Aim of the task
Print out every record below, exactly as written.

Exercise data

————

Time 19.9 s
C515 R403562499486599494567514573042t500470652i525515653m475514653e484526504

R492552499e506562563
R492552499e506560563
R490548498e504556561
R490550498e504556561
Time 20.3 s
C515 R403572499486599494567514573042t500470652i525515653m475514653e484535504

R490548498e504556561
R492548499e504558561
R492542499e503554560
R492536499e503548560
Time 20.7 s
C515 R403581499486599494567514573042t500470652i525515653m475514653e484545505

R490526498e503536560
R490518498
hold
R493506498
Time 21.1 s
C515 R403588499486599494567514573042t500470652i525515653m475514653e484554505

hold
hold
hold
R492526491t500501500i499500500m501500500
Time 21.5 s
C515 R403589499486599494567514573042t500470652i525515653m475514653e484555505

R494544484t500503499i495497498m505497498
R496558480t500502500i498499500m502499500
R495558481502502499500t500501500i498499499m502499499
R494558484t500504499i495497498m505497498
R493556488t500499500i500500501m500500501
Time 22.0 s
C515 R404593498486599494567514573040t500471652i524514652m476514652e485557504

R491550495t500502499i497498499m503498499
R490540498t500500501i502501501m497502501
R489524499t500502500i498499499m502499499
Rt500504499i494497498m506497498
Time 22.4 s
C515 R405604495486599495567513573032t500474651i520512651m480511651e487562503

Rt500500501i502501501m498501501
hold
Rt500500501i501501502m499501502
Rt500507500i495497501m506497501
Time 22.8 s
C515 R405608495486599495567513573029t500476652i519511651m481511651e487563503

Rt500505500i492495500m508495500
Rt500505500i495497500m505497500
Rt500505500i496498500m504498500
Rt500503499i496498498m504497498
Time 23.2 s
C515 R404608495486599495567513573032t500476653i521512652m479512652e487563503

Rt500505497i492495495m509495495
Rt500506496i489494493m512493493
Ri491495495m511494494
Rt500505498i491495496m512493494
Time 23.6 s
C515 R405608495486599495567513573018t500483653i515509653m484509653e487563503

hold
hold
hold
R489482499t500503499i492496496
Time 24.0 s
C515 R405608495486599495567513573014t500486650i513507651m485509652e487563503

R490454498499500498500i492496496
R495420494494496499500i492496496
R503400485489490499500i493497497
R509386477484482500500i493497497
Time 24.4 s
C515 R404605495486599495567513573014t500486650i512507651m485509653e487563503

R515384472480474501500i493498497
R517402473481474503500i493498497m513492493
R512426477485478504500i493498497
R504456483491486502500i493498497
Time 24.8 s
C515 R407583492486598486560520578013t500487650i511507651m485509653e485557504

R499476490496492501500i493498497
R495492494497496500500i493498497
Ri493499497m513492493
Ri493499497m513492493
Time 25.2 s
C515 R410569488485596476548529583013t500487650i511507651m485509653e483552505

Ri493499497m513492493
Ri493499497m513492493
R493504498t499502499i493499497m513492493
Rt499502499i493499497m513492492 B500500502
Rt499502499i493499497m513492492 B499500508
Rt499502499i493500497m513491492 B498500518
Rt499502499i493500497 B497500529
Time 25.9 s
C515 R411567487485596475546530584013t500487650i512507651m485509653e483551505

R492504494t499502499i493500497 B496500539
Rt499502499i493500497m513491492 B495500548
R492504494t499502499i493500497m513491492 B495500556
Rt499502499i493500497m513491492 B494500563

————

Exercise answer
Time 19.9 s
C515 R403562499486599494567514573042t500470652i525515653m475514653e484526504

R492552499e506562563
R492552499e506560563
R490548498e504556561
R490550498e504556561
Time 20.3 s
C515 R403572499486599494567514573042t500470652i525515653m475514653e484535504

R490548498e504556561
R492548499e504558561
R492542499e503554560
R492536499e503548560
Time 20.7 s
C515 R403581499486599494567514573042t500470652i525515653m475514653e484545505

R490526498e503536560
R490518498
hold
R493506498
Time 21.1 s
C515 R403588499486599494567514573042t500470652i525515653m475514653e484554505

hold
hold
hold
R492526491t500501500i499500500m501500500
Time 21.5 s
C515 R403589499486599494567514573042t500470652i525515653m475514653e484555505

R494544484t500503499i495497498m505497498
R496558480t500502500i498499500m502499500
R495558481502502499500t500501500i498499499m502499499
R494558484t500504499i495497498m505497498
R493556488t500499500i500500501m500500501
Time 22.0 s
C515 R404593498486599494567514573040t500471652i524514652m476514652e485557504

R491550495t500502499i497498499m503498499
R490540498t500500501i502501501m497502501
R489524499t500502500i498499499m502499499
Rt500504499i494497498m506497498
Time 22.4 s
C515 R405604495486599495567513573032t500474651i520512651m480511651e487562503

Rt500500501i502501501m498501501
hold
Rt500500501i501501502m499501502
Rt500507500i495497501m506497501
Time 22.8 s
C515 R405608495486599495567513573029t500476652i519511651m481511651e487563503

Rt500505500i492495500m508495500
Rt500505500i495497500m505497500
Rt500505500i496498500m504498500
Rt500503499i496498498m504497498
Time 23.2 s
C515 R404608495486599495567513573032t500476653i521512652m479512652e487563503

Rt500505497i492495495m509495495
Rt500506496i489494493m512493493
Ri491495495m511494494
Rt500505498i491495496m512493494
Time 23.6 s
C515 R405608495486599495567513573018t500483653i515509653m484509653e487563503

hold
hold
hold
R489482499t500503499i492496496
Time 24.0 s
C515 R405608495486599495567513573014t500486650i513507651m485509652e487563503

R490454498499500498500i492496496
R495420494494496499500i492496496
R503400485489490499500i493497497
R509386477484482500500i493497497
Time 24.4 s
C515 R404605495486599495567513573014t500486650i512507651m485509653e487563503

R515384472480474501500i493498497
R517402473481474503500i493498497m513492493
R512426477485478504500i493498497
R504456483491486502500i493498497
Time 24.8 s
C515 R407583492486598486560520578013t500487650i511507651m485509653e485557504

R499476490496492501500i493498497
R495492494497496500500i493498497
Ri493499497m513492493
Ri493499497m513492493
Time 25.2 s
C515 R410569488485596476548529583013t500487650i511507651m485509653e483552505

Ri493499497m513492493
Ri493499497m513492493
R493504498t499502499i493499497m513492493
Rt499502499i493499497m513492492 B500500502
Rt499502499i493499497m513492492 B499500508
Rt499502499i493500497m513491492 B498500518
Rt499502499i493500497 B497500529
Time 25.9 s
C515 R411567487485596475546530584013t500487650i512507651m485509653e483551505

R492504494t499502499i493500497 B496500539
Rt499502499i493500497m513491492 B495500548
R492504494t499502499i493500497m513491492 B495500556
Rt499502499i493500497m513491492 B494500563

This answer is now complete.